The palace was originally constructed in 1900 BC but destroyed by a earthquake. The second palace was destroyed in a fire and lay undiscovered until the early 20th century. That’s when Arthur Evans, a British archaeologist who studied the Minoan civilization, came across Knossess in northern Crete, about 7 kilometers south the port city of Irakleio.

Evans reconstructed the palace as he thought would have taken place, in terms of housing, administrative enters and social gathering locations, and historians have not questioned him. Since no written records remain, Evans’ assumptions have taken without question.

From Crete, we took the ferry to Santorini, noted for those sun-splashed white houses and blue-domed churches. For my money, Santorini is overrated and we found the place over-crowded with tourists and money-grabbing taxi drivers. A day-trip from a neighboring island fits the bill. When the ferry docks, you’re immediately hit with a thousand guys screaming for you to climb into their vehicles. From the port, it’s a ride straight up the side of a mountain to the main town of Fira. There, you’re met with small streets of shopkeepers selling everything from tee-shirts, jewelry to gyros and geleto. That’s pretty much nothing you need.

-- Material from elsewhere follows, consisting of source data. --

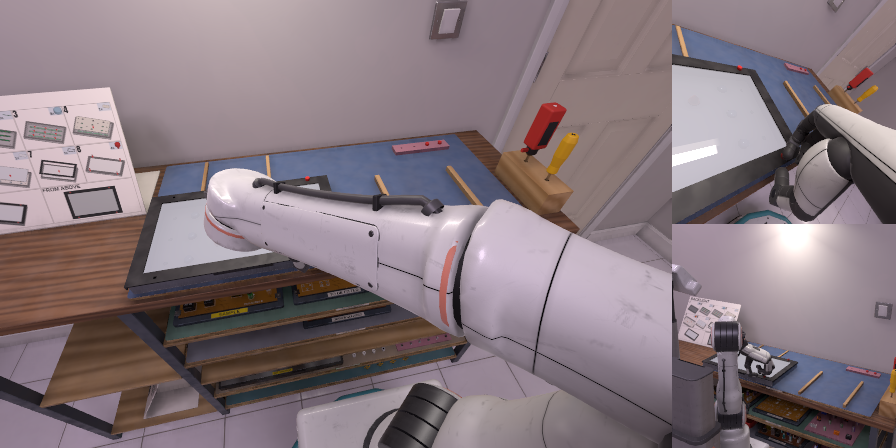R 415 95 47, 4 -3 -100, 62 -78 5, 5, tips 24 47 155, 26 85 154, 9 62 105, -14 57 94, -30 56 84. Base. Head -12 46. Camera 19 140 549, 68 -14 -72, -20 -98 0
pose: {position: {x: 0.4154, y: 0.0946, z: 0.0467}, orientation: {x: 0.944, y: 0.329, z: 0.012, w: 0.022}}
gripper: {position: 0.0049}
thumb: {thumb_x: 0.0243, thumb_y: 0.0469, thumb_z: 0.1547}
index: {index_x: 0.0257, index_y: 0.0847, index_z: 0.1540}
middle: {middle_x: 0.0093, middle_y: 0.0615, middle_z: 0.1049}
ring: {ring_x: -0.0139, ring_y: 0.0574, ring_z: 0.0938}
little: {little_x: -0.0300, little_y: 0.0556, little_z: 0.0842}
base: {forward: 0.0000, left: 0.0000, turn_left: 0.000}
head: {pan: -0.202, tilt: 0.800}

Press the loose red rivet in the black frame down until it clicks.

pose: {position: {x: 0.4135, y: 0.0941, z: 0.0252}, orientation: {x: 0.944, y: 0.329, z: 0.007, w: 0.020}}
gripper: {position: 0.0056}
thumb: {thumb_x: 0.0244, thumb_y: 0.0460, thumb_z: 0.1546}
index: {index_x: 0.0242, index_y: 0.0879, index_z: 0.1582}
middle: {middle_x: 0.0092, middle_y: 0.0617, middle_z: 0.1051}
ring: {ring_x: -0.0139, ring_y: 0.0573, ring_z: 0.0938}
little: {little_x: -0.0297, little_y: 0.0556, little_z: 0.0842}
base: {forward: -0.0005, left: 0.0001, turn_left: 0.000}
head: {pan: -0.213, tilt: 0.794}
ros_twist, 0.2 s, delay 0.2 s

We spent two nights and parts of three days and that was enough. We overheard more Americans than on Crete and rationalized Santorini was simply a tourist trap.

On Saturday, we arrived in Naxos, which is supposed to have some of the longest beaches, in terms in length, in the Cyclades.

Sorry I didn’t write every day and give more details. At this point, I’m just happy to have my laptop back and continue the blog.

About the weather … it’s been amazing. Each day, it’s between 85 and 90s, shorts all the time. It was windy the first few days in Crete and the water was rough. Once the wind died down, the water became calm and perfect for swimming.

We did take ferries out to two of the noted beaches outside of the Crete mainland. One was Balos and we also took a boat to Chrissy Island. Both were spectacular and the color of the water continued to captivate me.

We have the next four days on Naxos and then four on Mykonos. We hope to leave for Turkey by Sept. 29 or 30.